Tacey Ann Rosolowski, PhD:

You talked about that last time, yeah.

Barbara Summers, PhD:

So that was a significant point of evolution for practice. I’ve also worked to really formalize our nursing workforce and development programs so that we could ensure that we have a pipeline of clinical nurses, advanced practice nurses, and nursing leaders for the future, and that’s been an effort that I have had under way for probably the last eight years, and we continue to refine that. But it’s been very, very successful. We probably have somewhere in the neighborhood of fifty to sixty doctorally prepared nurses in the institution right now, and we continue to have literally hundreds of nurses enrolled in academic graduate programs annually, as well as we’ve done a really nice job of developing and refining our new graduate residency program so that we now hire a hundred to two hundred new graduate nurses every year, put them through a residency program, and that’s been quite beneficial to the nurses and to the organization.

Tacey Ann Rosolowski, PhD:

You had wanted to address the issue of hires, too, faculty hires.

Barbara Summers, PhD:

Mm-hmm. That was really—you know, people tell me, “Well, that will be one of your legacies,” is that we were able to—I don’t want to say “advocate.” How about I was able to build on the professional history of nursing here at MD Anderson and the accomplishments of all the people who preceded me, and leverage a window of opportunity that presented itself to formally create a department, academic Department of Nursing within the organization that is equivalent to the other academic departments, whether it’s an academic Department of Neurosurgery or an academic Department of Psychiatry or an academic Department of Thoracic Cardiovascular Surgery. We have a Department of Nursing.

Tacey Ann Rosolowski, PhD:

Just so I understand the administrative structure, where does the department sit vis-à-vis the division?

Barbara Summers, PhD:

The department resides within the division. Just as the Department of Neurosurgery and the Department of Thoracic Surgery reside within the Division of Surgery, the Department of Nursing resides within Division of Nursing. The key for the establishment of the department academic structure is that that’s the framework necessary to appoint nurses to be members of the faculty at MD Anderson, and our physicians here are all faculty members, and they may have a component of education in their roles because we have fellows or residents here, but were not faculty like you would see in a School of Medicine or a School of Nursing. Yet the nursing faculty here within our Department of Nursing must demonstrate that they are making contributions in the areas of innovation and research, in service to the institution, in education of doctoral students or graduate students, and then in their area practice, whether it’s clinical practice or administrative practice.

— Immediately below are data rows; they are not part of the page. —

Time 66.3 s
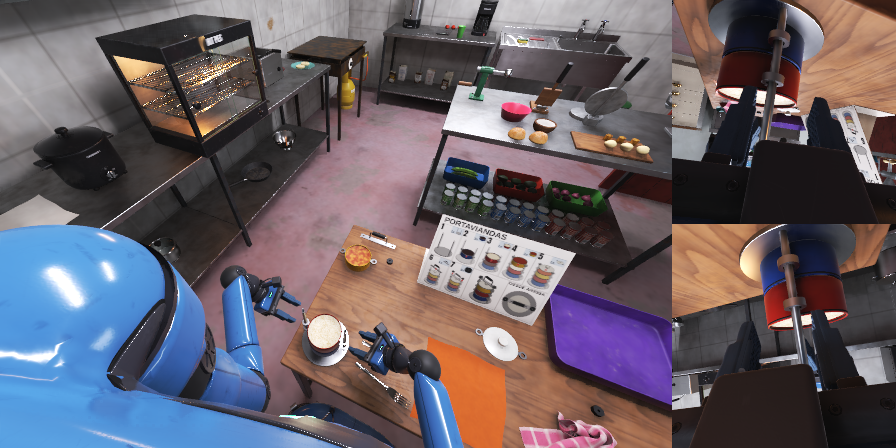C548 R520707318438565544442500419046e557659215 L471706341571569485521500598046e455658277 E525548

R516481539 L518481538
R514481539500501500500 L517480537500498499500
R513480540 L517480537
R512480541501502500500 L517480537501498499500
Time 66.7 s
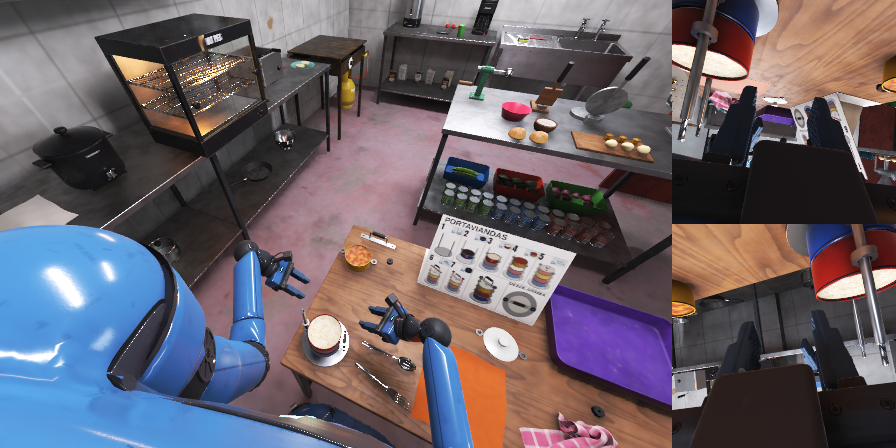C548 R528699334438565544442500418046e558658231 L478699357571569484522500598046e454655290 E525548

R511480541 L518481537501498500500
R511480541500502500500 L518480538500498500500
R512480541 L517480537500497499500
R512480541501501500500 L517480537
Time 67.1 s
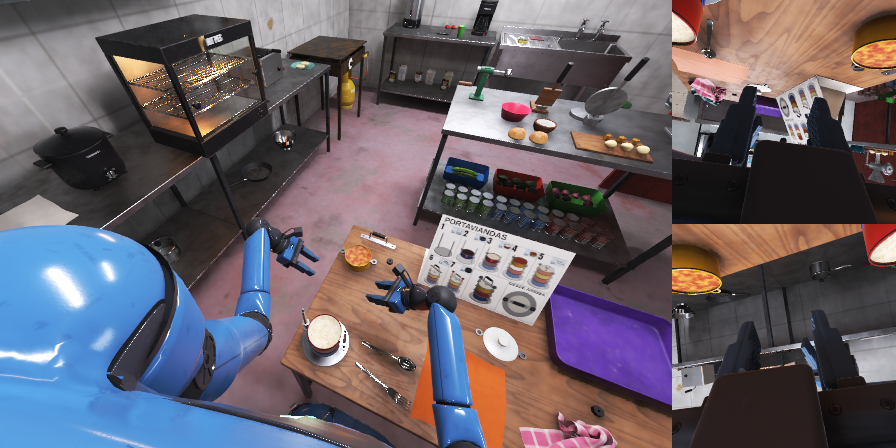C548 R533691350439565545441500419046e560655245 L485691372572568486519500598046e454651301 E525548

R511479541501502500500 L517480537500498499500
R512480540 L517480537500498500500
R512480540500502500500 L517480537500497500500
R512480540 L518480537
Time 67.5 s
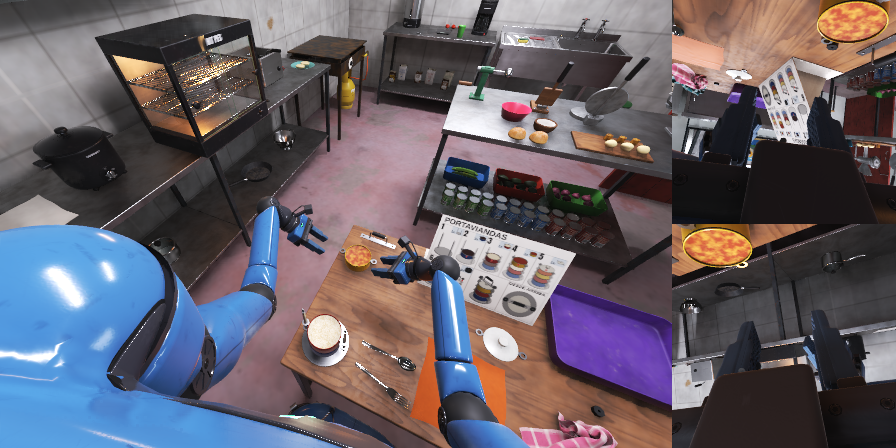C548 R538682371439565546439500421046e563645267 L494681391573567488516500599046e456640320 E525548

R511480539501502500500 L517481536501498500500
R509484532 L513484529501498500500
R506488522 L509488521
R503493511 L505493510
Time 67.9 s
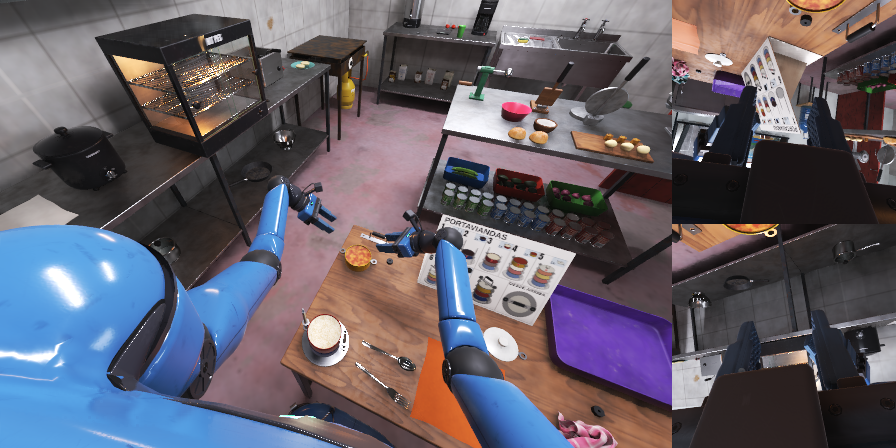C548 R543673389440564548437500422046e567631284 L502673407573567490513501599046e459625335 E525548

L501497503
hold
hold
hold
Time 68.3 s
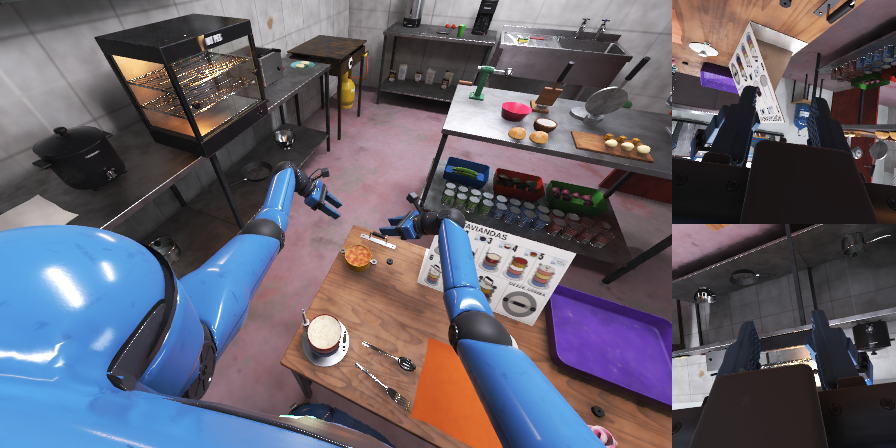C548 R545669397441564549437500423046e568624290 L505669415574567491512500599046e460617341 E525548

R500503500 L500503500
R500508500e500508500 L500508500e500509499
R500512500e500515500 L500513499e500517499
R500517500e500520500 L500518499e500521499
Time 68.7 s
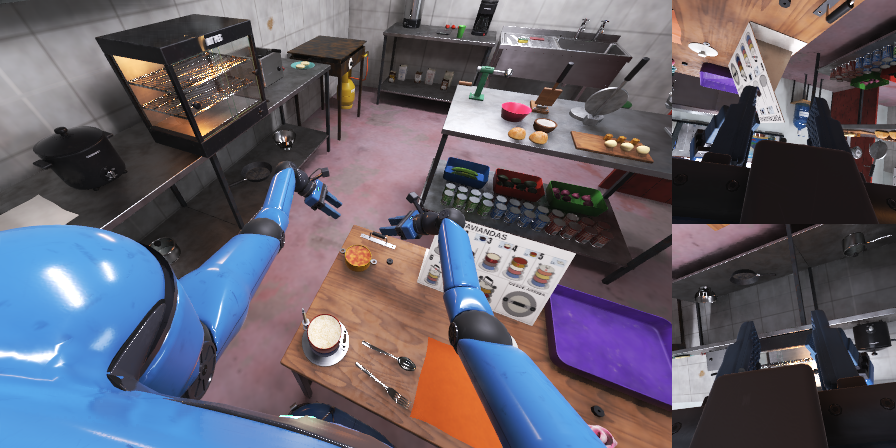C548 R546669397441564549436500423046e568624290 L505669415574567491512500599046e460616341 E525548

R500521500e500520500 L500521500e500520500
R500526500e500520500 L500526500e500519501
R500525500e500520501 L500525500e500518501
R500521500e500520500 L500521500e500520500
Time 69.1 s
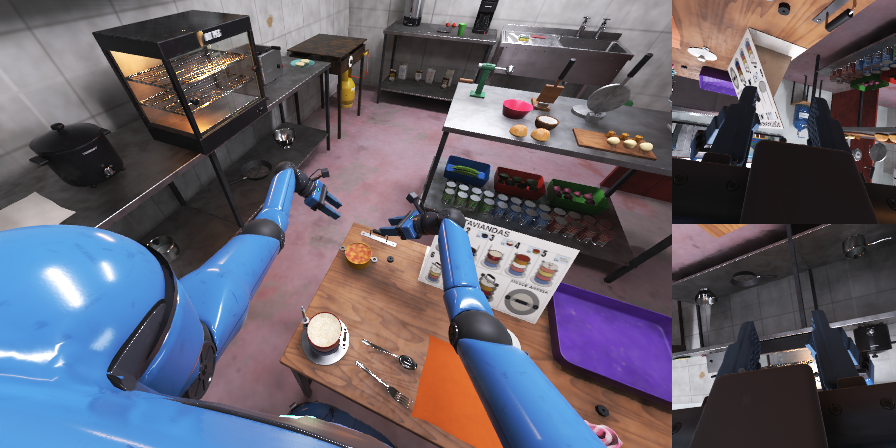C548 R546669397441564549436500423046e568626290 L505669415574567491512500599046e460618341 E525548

Tacey Ann Rosolowski, PhD:

What was your strategy or rationale for fleshing out the hires within the department, this new department?

Barbara Summers, PhD:

Well, really the purpose behind pursuing the establishment of the Department of Nursing is that we were having an increasing number of nurses pursuing doctoral studies here who had a passion for and an interest in becoming nurse scientists and conducting investigation using the same robust scientific method that physicians use, and to be having the same recognition as faculty members that the physicians have. So the establishment of the Department of Nursing allowed us to formally recognize we have doctorally prepared nurses who have the capacity to engage in original science, who can design and conduct their own studies, who do publish professionally, present professionally, who do participate in education and mentoring of doctoral students and graduate-level students, and who demonstrate expertise in their area of practice, whether they’re an advanced practice nurse or a nurse leader in an administrative position. So that’s been really great.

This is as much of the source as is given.